There are two provisions: The memorial cannot be for a famous person (so, sorry if your great-grandmother is considered “famous” by FindAGrave; you can’t manage her memorial.) It also won’t be transferred to you if the creator is more closely related. (So if you’re the great-grandchild and the creator was the grandchild, he or she doesn’t have to transfer it to you.)

To start the transfer process, you have to be on FindAGrave.com on your computer. These options are not included in the FindAGrave app. Go to the memorial page and click on the “Suggest Edits” button in the top section of the page. (It’s under the person’s name, dates, and burial information.)

screenshot of Find A Grave Suggest Edits button. First part of the FindAGrave memorial transfer process.

To request the transfer, scroll down to the bottom of the form and click the “Suggest other corrections” button.

screenshot showing the Suggest other corrections button on Find A Grave, necessary for a memorial transfer
You’ll then get a form where you can request a “correction.” Tell the person that you are requesting a transfer and how you are related to the deceased. (Note: Even though they are required to transfer it to you if you’re within the 4 generations, some will transfer it if you’re outside those guidelines. It doesn’t hurt to ask.) Click the “Save Suggestions” button…. and wait.

You’ll be notified when the person transfers management of the memorial to you. If it takes more than 30 days, contact FindAGrave at support@findagrave.com and explain the situation. If you’re within the 4-generation requirement, they will make the memorial transfer for you.

Removing Images from FindAGrave Memorials

To say that someone is “managing” a FindAGrave memorial is a bit of a misnomer. Managing a memorial means that the manager can add edit the information on the memorial. What it doesn’t allow is the removal of images that others have added.

It turns out that the only person who can delete an image from FindAGrave is the person who posted it. If you’ve created a memorial or had one transferred to you, you cannot delete any of the images that others post on there.

I have to say that this was a surprise to me. I created my Dad’s FindAGrave memorial within 90 minutes of learning of his death. (I had been burned before by waiting until after meeting with the funeral home director when my father-in-law died. A complete stranger made his memorial before I even got home from the meeting.) Imagine my surprise when I discovered that someone had taken my Dad’s photo from his online obituary and added it to the memorial that I created. Considering that I’m also the one who provided the photo for the funeral home to use, if the family had wanted his photo on his FindAGrave memorial, I would have added it.

Now, imagine my surprise, frustration, and dismay to discover that even though I created Dad’s memorial, I couldn’t delete this photo.

If you find yourself in a similar situation, here’s what you can do. Under the photo there should be a caption, “Added by [username] on [date].” Click on the username and it will take you to that person’s profile. At the top of the profile, you’ll see a button to “Send Message.”

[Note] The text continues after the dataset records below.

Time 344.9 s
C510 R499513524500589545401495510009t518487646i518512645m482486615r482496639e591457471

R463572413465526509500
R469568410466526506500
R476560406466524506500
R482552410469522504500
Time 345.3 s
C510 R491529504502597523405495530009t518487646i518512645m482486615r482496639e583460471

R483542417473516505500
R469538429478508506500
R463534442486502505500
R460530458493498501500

Screenshot of Find A Grave Send Message button

Even though some FindAGrave users have an email address in their profile, I prefer the “Send Message” option, as it lets FindAGrave see that you did try to contact them, should you need to escalate matters.

In your message, request that the photo be removed and why. Also include the FindAGrave memorial number. (Some people have literally thousands of photos that they’ve added; including the memorial ID will get let them know exactly what you’re referring to.)

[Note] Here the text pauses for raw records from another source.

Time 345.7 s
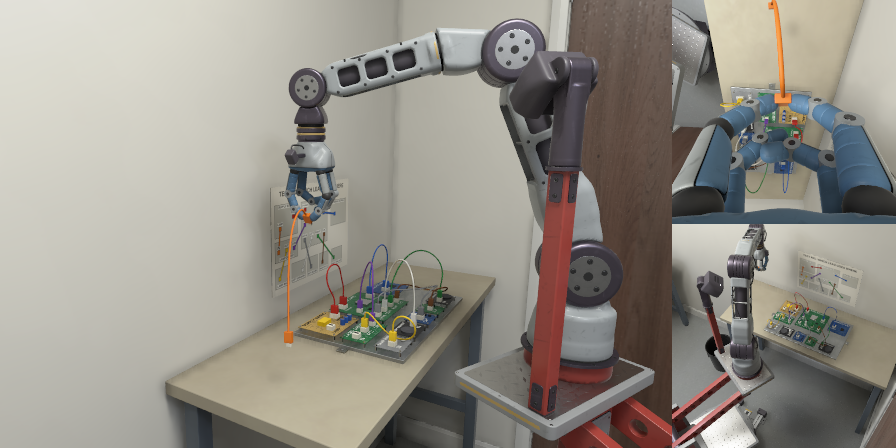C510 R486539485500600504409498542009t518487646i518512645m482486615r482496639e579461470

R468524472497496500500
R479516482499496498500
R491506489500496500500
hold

Here’s the message that I sent to the person who stole posted my Dad’s photo:

Subject Line: Please Remove Photo
Message: Hello. Please remove the photo of my father, [name redacted], that you added to his memorial #[redacted]. If my family had wanted his photo posted, I would have done so when I created his memorial. I appreciate your assistance with this.

Ok, yeah, I might have sounded a bit snippy, but that’s how I was feeling. I’m not sure why someone would go through online obits and add the person’s photo to a memorial that already exists. We’re not talking about someone who died decades ago. We’re talking about a photo of someone who just died. Frankly, it was disturbing to me that someone did that.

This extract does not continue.